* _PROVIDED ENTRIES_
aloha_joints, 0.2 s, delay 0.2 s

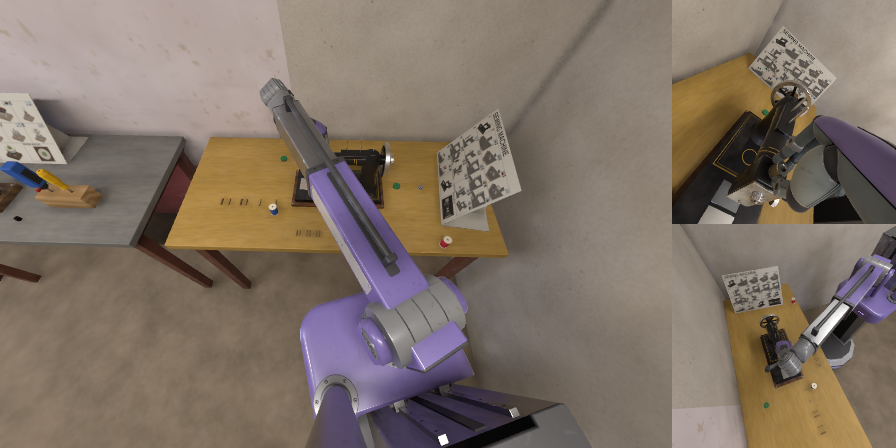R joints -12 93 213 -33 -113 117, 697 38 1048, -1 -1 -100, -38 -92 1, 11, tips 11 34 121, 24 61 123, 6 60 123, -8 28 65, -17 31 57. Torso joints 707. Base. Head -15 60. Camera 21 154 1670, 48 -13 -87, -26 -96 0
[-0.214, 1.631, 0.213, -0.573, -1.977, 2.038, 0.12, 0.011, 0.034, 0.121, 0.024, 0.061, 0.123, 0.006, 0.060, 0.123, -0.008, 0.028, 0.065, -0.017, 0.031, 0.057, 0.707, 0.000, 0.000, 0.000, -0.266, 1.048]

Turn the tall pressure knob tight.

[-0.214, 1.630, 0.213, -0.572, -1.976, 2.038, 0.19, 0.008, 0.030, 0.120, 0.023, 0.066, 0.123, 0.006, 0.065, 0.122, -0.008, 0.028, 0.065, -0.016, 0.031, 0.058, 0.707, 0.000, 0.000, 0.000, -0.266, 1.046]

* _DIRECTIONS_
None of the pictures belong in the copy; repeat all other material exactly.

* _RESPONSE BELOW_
aloha_joints, 0.2 s, delay 0.2 s

R joints -12 93 213 -33 -113 117, 697 38 1048, -1 -1 -100, -38 -92 1, 11, tips 11 34 121, 24 61 123, 6 60 123, -8 28 65, -17 31 57. Torso joints 707. Base. Head -15 60. Camera 21 154 1670, 48 -13 -87, -26 -96 0
[-0.214, 1.631, 0.213, -0.573, -1.977, 2.038, 0.12, 0.011, 0.034, 0.121, 0.024, 0.061, 0.123, 0.006, 0.060, 0.123, -0.008, 0.028, 0.065, -0.017, 0.031, 0.057, 0.707, 0.000, 0.000, 0.000, -0.266, 1.048]

Turn the tall pressure knob tight.

[-0.214, 1.630, 0.213, -0.572, -1.976, 2.038, 0.19, 0.008, 0.030, 0.120, 0.023, 0.066, 0.123, 0.006, 0.065, 0.122, -0.008, 0.028, 0.065, -0.016, 0.031, 0.058, 0.707, 0.000, 0.000, 0.000, -0.266, 1.046]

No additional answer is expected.